When through ill luck or mismanagement the entire batch would die, the usual recommendation was a trip to the nearest brewer to restock from his vats. (The distinction between bakers’ and brewers’ yeasts was not so clearly drawn at that time as it is today.) If all else failed, a bowl of plain flour and water would have to be set out with a light cloth over it to keep out insects, and one could only hope that a pleasant variety of wild yeast would settle in and take up housekeeping.
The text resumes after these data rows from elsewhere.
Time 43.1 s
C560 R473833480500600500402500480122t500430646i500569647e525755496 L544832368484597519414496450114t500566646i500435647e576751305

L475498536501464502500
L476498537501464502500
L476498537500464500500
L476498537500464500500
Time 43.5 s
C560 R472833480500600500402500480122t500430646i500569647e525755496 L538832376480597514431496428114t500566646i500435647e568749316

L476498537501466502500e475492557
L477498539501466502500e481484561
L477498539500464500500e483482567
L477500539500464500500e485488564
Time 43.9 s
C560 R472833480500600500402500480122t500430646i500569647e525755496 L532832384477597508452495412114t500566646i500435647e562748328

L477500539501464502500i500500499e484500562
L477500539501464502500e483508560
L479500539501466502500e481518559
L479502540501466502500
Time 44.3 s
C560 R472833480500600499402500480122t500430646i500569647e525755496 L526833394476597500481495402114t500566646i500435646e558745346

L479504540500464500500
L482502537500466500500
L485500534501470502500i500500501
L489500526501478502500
If a less well mannered sort moved in instead, the result was known as sourdough.
FRENCH ROLLS (2)
3 tbs. milk
3 tbs. water
2-3 tbs. butter
2 tbs. homemade yeast (1 pack or cube commercial yeast)
slightly over 1 qt. flour
Salt
Warm three spoonfuls of milk, and the same quantity of water, with a bit of butter the size of a walnut, put it to two spoonfuls of thick yeast; put this into the middle of rather more than a quart of flour, mix the whole together to the consistence of a batter-pudding, adding more flour if necessary; to make it the proper thickness; strew a little flour over it from the sides, and if the weather is cold, set it at a little distance from the fire; do this three hours before it is put into the oven; when it breaks a good deal through the flour and rises, work it into a light paste with more warm milk, and water; let it lie till within a quarter of an hour of setting into the oven, then work them lightly into rolls; flour a tin, and drop them on, handle them as little as possible; set them before the fire. About twenty minutes will be sufficient time to bake them; put a little salt into the flour. Rasp the rolls.
From The Cook’s Own Book by “A Boston Housekeeper” (Mrs. N. K. M. Lee) Boston 1832.
Comment: Considering that Mrs. Lee listed no fewer than three recipes for “French Rolls” in her book, she must have been very fond of them. And yet this recipe is puzzling in several respects. She waits until she’s done with the baking process to mention, oh yeah, you should have added some salt to the flour back at the beginning? The technique of putting the liquid ingredients into a pile of flour is one that perhaps only experienced bread-bakers should attempt. It is highly thought of by gourmet chefs but those of us with lesser skill levels are almost certain to use too much flour, resulting in a dry, unpleasant roll.
Then there is the part about “when it breaks a good deal through the flour and rises, work it into a light paste…” &c., which is on if not over the edge of incomprehensibility. We hang our heads in shame as we reach for a cardboard tube of bake-at-home rolls, and commend the courage of anyone who tackles this recipe as written.